Il popolo del Myanmar, già Birmania, Stato del Sud-Est asiatico che confina a ovest con India e Bangladesh, a nord con la Cina e a est con Thailandia e Laos, da un anno resiste al colpo di Stato dei militari che intensificano via via la repressione, seminando la morte, distruggendo i villaggi. Le vittime sono migliaia e così gli arresti. Oltre 400 mila persone, secondo le stime dell’Unhcr, hanno cercato salvezza nelle foreste per sfuggire ai bombardamenti e sono alla fame. Giovani, anziani, donne, bambini… Nel Myanmar tutti i diritti umani universali sono violati.

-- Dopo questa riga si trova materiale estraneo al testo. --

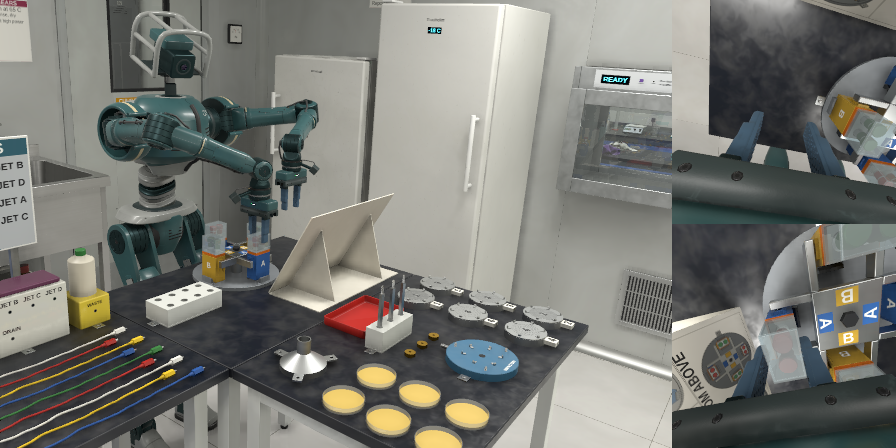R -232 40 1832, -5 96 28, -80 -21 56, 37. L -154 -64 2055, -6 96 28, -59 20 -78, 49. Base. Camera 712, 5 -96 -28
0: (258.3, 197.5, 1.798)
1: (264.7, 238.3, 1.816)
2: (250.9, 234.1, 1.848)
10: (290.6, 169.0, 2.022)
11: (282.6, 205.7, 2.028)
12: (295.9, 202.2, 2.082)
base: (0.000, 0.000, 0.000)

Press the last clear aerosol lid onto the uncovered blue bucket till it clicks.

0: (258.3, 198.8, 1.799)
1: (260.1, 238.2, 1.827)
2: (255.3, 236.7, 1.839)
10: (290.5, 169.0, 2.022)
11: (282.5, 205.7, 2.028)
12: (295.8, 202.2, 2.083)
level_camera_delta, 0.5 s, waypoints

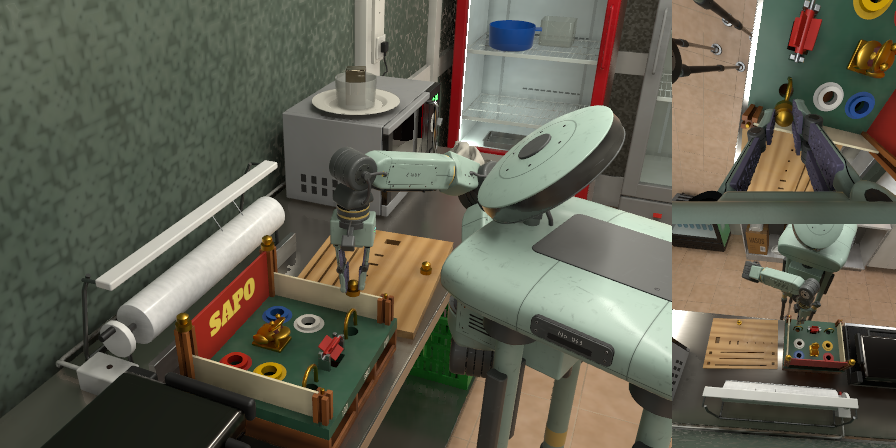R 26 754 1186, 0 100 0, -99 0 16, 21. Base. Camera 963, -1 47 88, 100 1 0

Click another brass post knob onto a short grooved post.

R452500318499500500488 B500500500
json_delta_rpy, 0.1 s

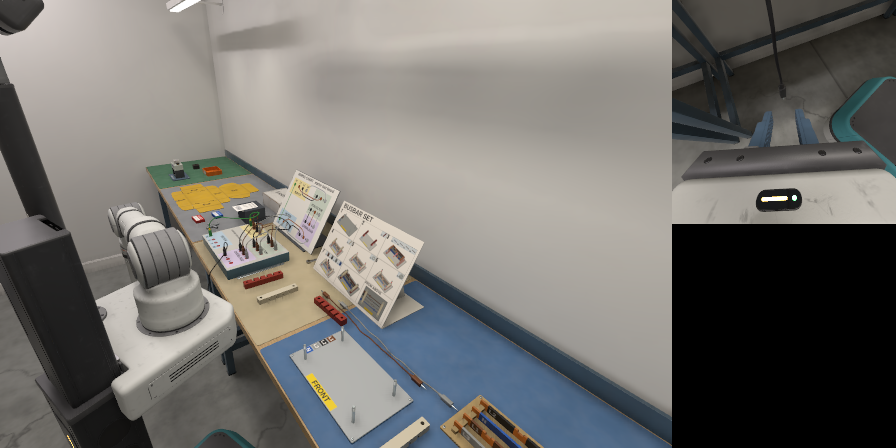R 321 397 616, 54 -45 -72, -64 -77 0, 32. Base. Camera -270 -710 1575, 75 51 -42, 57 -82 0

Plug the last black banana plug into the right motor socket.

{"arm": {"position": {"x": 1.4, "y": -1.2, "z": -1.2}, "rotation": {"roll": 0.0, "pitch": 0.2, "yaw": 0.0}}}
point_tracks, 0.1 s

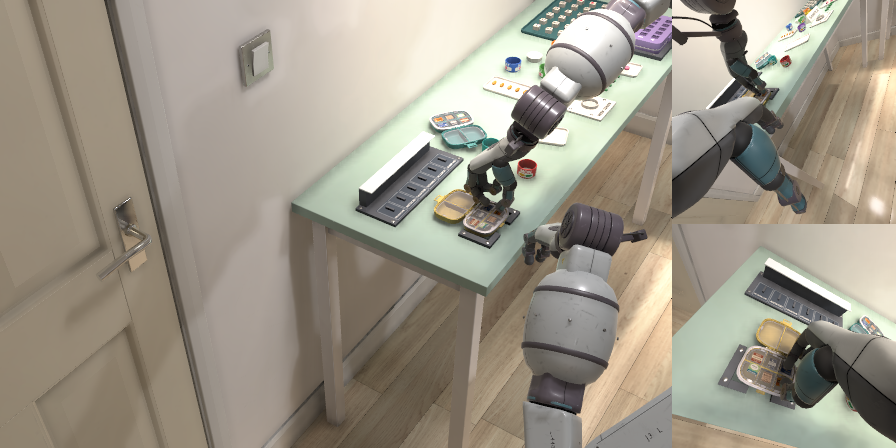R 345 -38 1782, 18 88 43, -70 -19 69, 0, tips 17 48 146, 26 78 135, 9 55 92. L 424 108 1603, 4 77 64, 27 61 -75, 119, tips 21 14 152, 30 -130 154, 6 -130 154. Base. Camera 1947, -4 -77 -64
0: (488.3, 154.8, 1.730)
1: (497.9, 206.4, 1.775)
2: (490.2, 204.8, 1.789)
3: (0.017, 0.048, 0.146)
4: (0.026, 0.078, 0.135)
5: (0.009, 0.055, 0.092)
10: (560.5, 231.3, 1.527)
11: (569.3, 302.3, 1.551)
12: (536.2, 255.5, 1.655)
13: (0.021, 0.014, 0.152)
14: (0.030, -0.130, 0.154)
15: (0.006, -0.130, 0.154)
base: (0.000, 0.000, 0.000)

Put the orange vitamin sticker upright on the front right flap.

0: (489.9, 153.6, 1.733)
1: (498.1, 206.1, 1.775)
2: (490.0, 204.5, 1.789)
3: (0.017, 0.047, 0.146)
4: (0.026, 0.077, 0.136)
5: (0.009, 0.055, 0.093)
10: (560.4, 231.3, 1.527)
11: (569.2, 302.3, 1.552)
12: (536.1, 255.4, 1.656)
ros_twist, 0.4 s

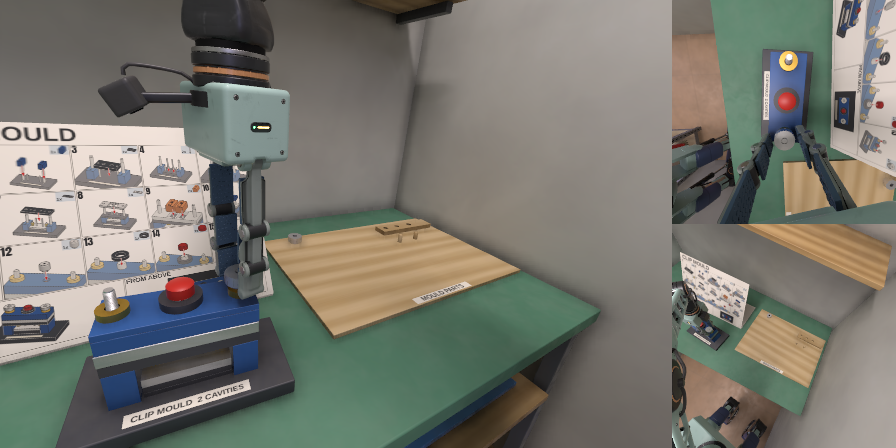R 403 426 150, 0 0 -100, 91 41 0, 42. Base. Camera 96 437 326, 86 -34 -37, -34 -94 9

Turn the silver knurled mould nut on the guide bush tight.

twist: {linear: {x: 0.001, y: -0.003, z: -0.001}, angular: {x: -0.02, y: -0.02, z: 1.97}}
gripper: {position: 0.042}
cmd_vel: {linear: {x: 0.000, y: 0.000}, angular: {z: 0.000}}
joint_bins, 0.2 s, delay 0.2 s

La resistenza ha dato vita a un Governo di unità nazionale (Nug) e ai gruppi di difesa del popolo (Pdf) per riaffermare democrazia e giustizia, mentre la comunità internazionale tace di fronte a questa immane tragedia.

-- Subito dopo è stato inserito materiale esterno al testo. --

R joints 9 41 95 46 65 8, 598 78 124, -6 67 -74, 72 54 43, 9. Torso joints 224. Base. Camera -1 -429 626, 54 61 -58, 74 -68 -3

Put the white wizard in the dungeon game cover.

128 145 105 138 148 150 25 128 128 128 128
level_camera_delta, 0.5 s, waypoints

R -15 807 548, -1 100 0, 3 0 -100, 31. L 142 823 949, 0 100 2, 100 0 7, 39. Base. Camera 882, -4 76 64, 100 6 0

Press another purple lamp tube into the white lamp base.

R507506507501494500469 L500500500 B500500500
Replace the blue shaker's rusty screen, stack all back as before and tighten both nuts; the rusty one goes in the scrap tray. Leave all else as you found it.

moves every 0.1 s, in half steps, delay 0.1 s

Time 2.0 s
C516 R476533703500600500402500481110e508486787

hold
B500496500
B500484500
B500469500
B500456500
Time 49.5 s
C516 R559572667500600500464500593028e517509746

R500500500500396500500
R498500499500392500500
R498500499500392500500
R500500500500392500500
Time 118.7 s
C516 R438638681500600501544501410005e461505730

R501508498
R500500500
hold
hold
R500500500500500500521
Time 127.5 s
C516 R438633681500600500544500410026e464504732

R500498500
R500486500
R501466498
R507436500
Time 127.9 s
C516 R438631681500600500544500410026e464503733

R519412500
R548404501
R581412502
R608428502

Di fronte a tale emergenza umanitaria la Fondazione Pime ha deciso di aprire il Fondo di emergenza S145 Emergenza Myanmar. L’obiettivo è dare un aiuto subito al popolo nel bisogno, sostenendo la rete di accoglienza che le diocesi di Taungoo e di Taunggyi stanno allestendo.
La situazione nel Paese
Tra le aree più colpite ci sono le città e i villaggi dove i missionari del Pime hanno svolto per molti anni il loro ministero fondando le Chiese locali, prima delle espulsioni decretate nel 1966 per tutti i sacerdoti stranieri. Loikaw, in particolare, capoluogo dello Stato Kayah, è ormai una città fantasma: dei suoi quasi 70 mila abitanti almeno 60 mila si sono spostati nei vicini centri di Taungoo e Taunggyi, hanno varcato il confine con la Thailandia, o si sono dati alla macchia.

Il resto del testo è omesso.